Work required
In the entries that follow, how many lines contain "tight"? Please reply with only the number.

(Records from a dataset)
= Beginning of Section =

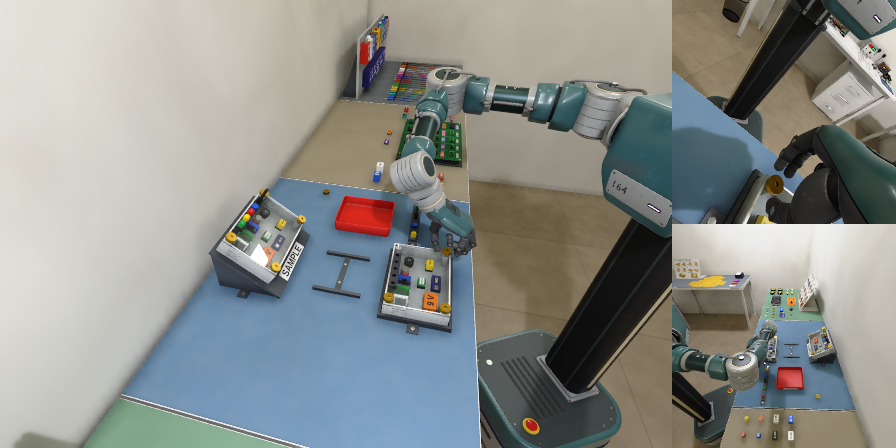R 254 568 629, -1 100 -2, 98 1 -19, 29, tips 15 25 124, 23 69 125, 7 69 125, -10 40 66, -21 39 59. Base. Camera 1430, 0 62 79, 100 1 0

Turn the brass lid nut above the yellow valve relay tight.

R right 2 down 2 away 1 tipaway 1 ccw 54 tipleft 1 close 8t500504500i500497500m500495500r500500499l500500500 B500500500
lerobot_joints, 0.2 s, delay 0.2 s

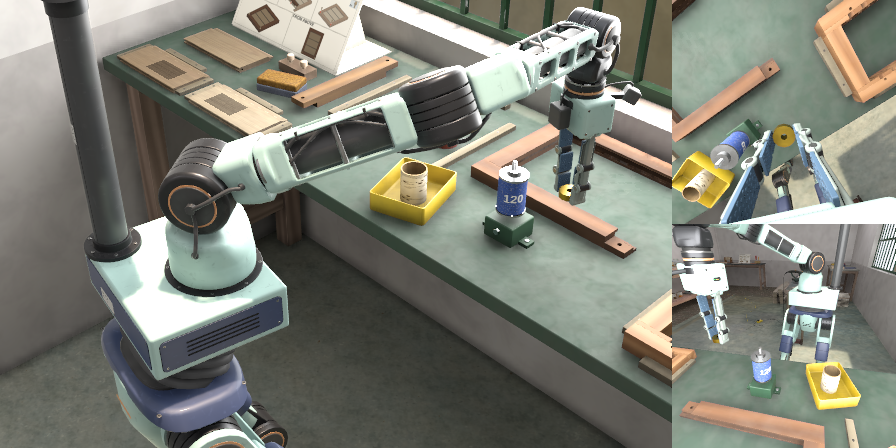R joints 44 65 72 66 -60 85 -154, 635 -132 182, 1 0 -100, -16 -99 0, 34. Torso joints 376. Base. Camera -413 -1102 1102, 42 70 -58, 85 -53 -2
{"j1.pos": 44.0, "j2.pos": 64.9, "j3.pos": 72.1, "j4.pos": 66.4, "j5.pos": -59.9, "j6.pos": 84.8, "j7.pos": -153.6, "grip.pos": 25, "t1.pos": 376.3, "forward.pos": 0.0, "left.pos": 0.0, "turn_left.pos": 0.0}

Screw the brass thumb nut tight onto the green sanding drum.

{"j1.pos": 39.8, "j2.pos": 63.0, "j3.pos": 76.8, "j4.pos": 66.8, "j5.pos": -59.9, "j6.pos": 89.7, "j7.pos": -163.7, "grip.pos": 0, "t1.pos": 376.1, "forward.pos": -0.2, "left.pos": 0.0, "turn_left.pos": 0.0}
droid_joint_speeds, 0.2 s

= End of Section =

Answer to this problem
2